I think something is suboptimal about our GC heuristics here. GC does not inherently require an asymptotic slowdown; collection can always be made a constant fraction of runtime.
On Julia v1.3.1 I cannot reproduce the slowdown anymore
julia> using BenchmarkTools
julia> x = [rand(1:99,4) for i=1:1_000_000];
julia> for i=1:20; @time y=Set.(x); end
0.552832 seconds (5.00 M allocations: 480.652 MiB, 41.23% gc time)
0.321580 seconds (5.00 M allocations: 480.652 MiB)
0.515798 seconds (5.00 M allocations: 480.652 MiB, 42.49% gc time)
0.323023 seconds (5.00 M allocations: 480.652 MiB)
0.543687 seconds (5.00 M allocations: 480.652 MiB, 41.90% gc time)
0.345157 seconds (5.00 M allocations: 480.652 MiB)

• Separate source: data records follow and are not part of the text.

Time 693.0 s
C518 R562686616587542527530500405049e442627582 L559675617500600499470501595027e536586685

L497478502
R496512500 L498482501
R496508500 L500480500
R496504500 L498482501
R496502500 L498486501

0.531513 seconds (5.00 M allocations: 480.652 MiB, 42.90% gc time)
0.322940 seconds (5.00 M allocations: 480.652 MiB)
0.533765 seconds (5.00 M allocations: 480.652 MiB, 44.11% gc time)

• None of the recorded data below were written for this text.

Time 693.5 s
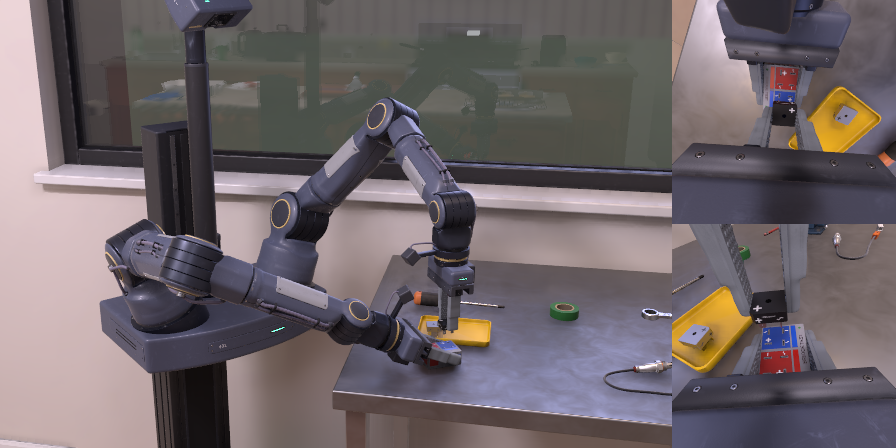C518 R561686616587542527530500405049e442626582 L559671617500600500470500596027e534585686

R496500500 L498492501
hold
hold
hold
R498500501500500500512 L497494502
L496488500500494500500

0.316955 seconds (5.00 M allocations: 480.652 MiB)
0.547226 seconds (5.00 M allocations: 480.652 MiB, 43.37% gc time)
0.306540 seconds (5.00 M allocations: 480.652 MiB)

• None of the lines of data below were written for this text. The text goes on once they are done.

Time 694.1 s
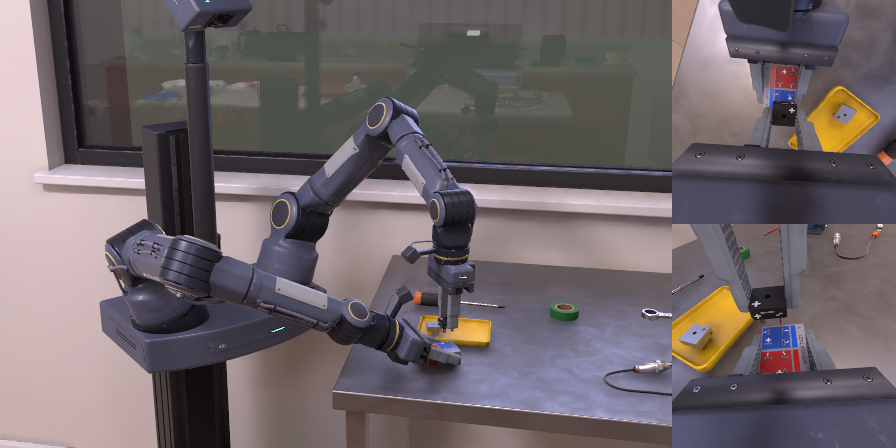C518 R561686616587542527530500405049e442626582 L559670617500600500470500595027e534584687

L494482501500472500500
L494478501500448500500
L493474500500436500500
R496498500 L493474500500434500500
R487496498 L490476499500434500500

0.314869 seconds (5.00 M allocations: 480.652 MiB)
0.521128 seconds (5.00 M allocations: 480.652 MiB, 42.65% gc time)
0.317711 seconds (5.00 M allocations: 480.652 MiB)
0.453577 seconds (5.00 M allocations: 480.652 MiB, 34.68% gc time)
0.450270 seconds (5.00 M allocations: 480.652 MiB, 32.99% gc time)
0.316003 seconds (5.00 M allocations: 480.652 MiB)
0.494622 seconds (5.00 M allocations: 480.652 MiB, 39.59% gc time)
0.317511 seconds (5.00 M allocations: 480.652 MiB)
julia> @btime Set.($x);
358.550 ms (5000002 allocations: 480.65 MiB)
julia> @btime Set.($x);
323.221 ms (5000002 allocations: 480.65 MiB)
julia> @btime Set.($x);
326.482 ms (5000002 allocations: 480.65 MiB)
julia> @btime Set.($x);
322.516 ms (5000002 allocations: 480.65 MiB)
Closing the issue. PR https://github.com/JuliaLang/julia/pull/32556 says it helps this issue a bit, maybe there were other improvements as well.
Most helpful comment
Just looking at your reported times, and removing the GC part:
So there is no real slowdown, apart from the fact that the price of garbage collecting earlier runs is attributed to later runs. On the other hand, this nicely demonstrates the price of garbage collected languages (as opposed to ref-counted ones): If the code is structured such that generational gc doesn't help and heuristics fail, then we get a complexity-class sized slowdown:
For large N, we get quadratic runtime, as expected: Each GC run takes linear time in N, and the number of GC runs is also linear in N. Python, as a refcounted language, will experience linear runtime (I think cycle detection is also quadratic, but triggered more rarely). Thanks for this nice example, maybe we should put it into the performance pitfall section (because you should never ever write code like that: Many tiny interlinked GC visible objects that are rolled over with a period long enough to stymie generational gc).